On its website, Natural Cycles describes itself as “an effective, natural method of contraception” and “protection with more sexual freedom – minus the side effects.” It works by having users measure their temperature (with the provided thermometer) in the morning and enter the results into the app. It will then tell you whether you can have sex – green light – or are fertile and should use protection – red light.

natural cycles

In a first-person report for The Guardian, writer Olivia Sudjic reveals that after four-months using the app, she fell pregnant. After having an abortion, Sudjic started to investigate, finding a 2016 Guardian interview in which Natural Cycles co-founder Elina Berglund describes the ideal user as a woman in a stable relationship who is planning to have children at some point and says it’s not a good option for women who absolutely want to avoid a pregnancy.

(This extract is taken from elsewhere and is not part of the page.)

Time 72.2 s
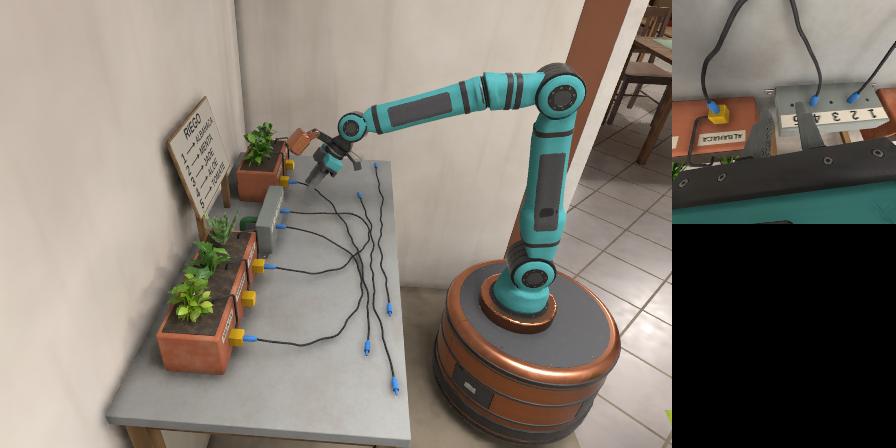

As Sudjic point out, the above isn’t clear in Natural Cycles’ marketing and certainly isn’t shown as a warning when women download the app. 

“I felt colossally naive,” Sudjic wrote of falling pregnant. “I’d used the app in the way I do most of the technology in my life: not quite knowing how it works, but taking for granted that it does. Speaking to others who bought the app as contraception, it seems that many feel the same.”

In response to the backlash, Natural Cycles said unwanted pregnancies are an “inevitable reality” with any form of contraception.